Out of the Harlem Renaissance of the 1920s, which lasted about ten years, came such creative notables as Langston Hughes, Zora Neale Hurston, Countee Cullen, Claude McKay, and Jean Toomer. For Hughes and others, the Harlem Renaissance was a time of race-consciousness and pride.
"Many of the key figures who made the [Harlem] renaissance possible were lesbians and gay men," says Eric Garber, a gay San Francisco-based historian. Among these gay men were such luminaries as writer and critic Wallace Thurman, scholar Alain Leroy Locke, and poet Claude McKay. Garber describes Wallace Thurman as a man who was "a productive character" but one who "was very dark-skinned and had real contradictions around it because he received some prejudice around it. He would hate it and then two days later, he'd love it and hating it and hating light skins. Same way with his homosexuality." Another important gay figure at the time was Carl Van Vechten, the white novelist, journalist, and critic, who wrote the novel called Nigger Heaven (1926), "which became a bestseller for the white public and got a lot of white people interested in Harlem in a way that I'm sure he had not intended. I think it paved the way for a great deal more exploitation than certainly he had intended. I don't think he intended his book to be taken the way it was taken. I think that was total naivete on his part. Foolishness almost. I don't think Nigger Heaven works at all. I found it rather offensive personally even though I like most of his other stuff." However, says Garber, ""some of his black peers at the time [such as the late James Weldon Johnson and Bruce Nugent, both writers] found nothing wrong with it." On the other hand, the black intellectual "[W.E.B.] Du Bois hated it."

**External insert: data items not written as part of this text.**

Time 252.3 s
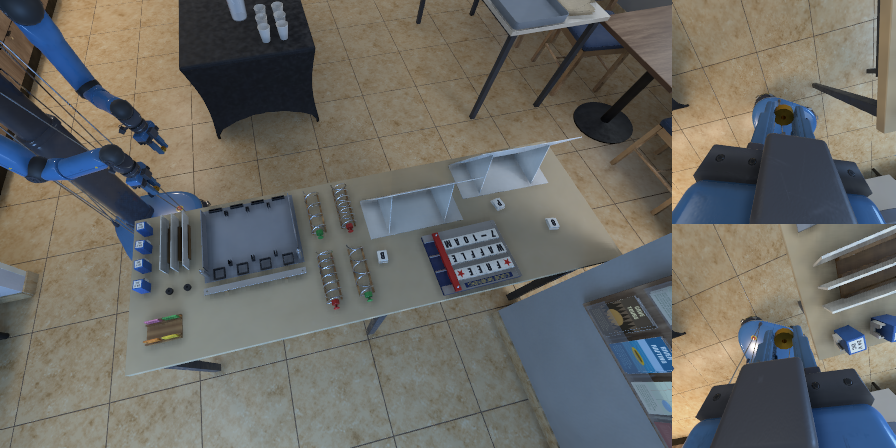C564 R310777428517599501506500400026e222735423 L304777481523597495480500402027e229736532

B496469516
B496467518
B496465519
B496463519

Garber points out that "in the second page of the book, he [Van Vechten] explains that nigger heaven is the balcony of the theatre, the only place blacks were allowed to go to."
Van Vechten, says the blond, blue-eyed 28-year-old historian, "had a real fascination and love for Harlem and blacks in general" and expressed that love by focusing on "a lot of public attention of a great many black writers and artists," in his capacity as a journalist.
Among the places blacks and whites , artists, writers, socialites, and gays and lesbians could rub elbows was at A'Lelia Walker's Harlem apartment or her Hudson River estate. A'Lelia was the daughter of the black millionaire Madame C. J. Walker, whose wealth came from her hair straightening process. A'Lelia used the money her mother left her to "throw huge parties. I don't know if she was gay, but I do know she loved lesbians and gay men. She loved having them around her all the time. She loved the artists and writers."
Alexander Gumby's salon was another gathering place for creative lesbians and gay men. Gumby, who came to Harlem in1909 and was a butler turned postal clerk, was "very entranced," says Garber, "with the theatrical world and the artistic world and set up a salon basically to have parties. He also collected books." (That explains why his salon was called Gumby's Bookstore.)
As far as gay bars are concerned, "My understanding is there were no real gay bars. There were bars that sort of catered to gays but not in the sense that we know gay bars now.
"They [gay bars] started in really large numbers in the '40s definitely. I'm not sure about in Harlem, but nationwide it would seem like prior to the '40s, there were some places where you could go to pick people up."
"There were some gay places [that would have drag shows] that were very tourist-oriented where straight people would come to look at gays. There were also lesbian bars that had male impersonators. Prior to the '20s, at one point, female impersonators and male impersonators were considered quite respectable. No one had any idea that there was a sexual connotation to it. The ones that were just [for] socializing tended to be tourist places. They were listed in tourist guides. They were quasi-gay bars. But not like what we know today when there were only gay people there and [where you can] socialize and party and be yourself and let your hair down."
What was Harlem's reaction to homosexuality? Was there any homophobia? "It doesn't appear to be that way," replies Garber."Particularly among the artists and writers, there doesn't appear to have been censure at all. [Writer and artist] Bruce Nugent wrote "Smoke, Lilies, and Jade" [a 1926 short story about black male homosexuality] and he received a little cold shoulder for a couple of weeks. But he was openly homosexual throughout the period and went to the drag balls with [writer and NAACP executive] Walter White and his wife. For him there was no problem. There might have been for the very flamboyant female impersonators. Just thinking about the words that were used within the black community for homosexual like 'sissy' and 'people with freakish ways' and stuff so much different than words in the white community, which were things like 'deviate,' 'pervert,' and 'degenerate.' It would seem as though the attitude at least was less condemning. Certainly not open-armed embracing but not quite as condemnatory."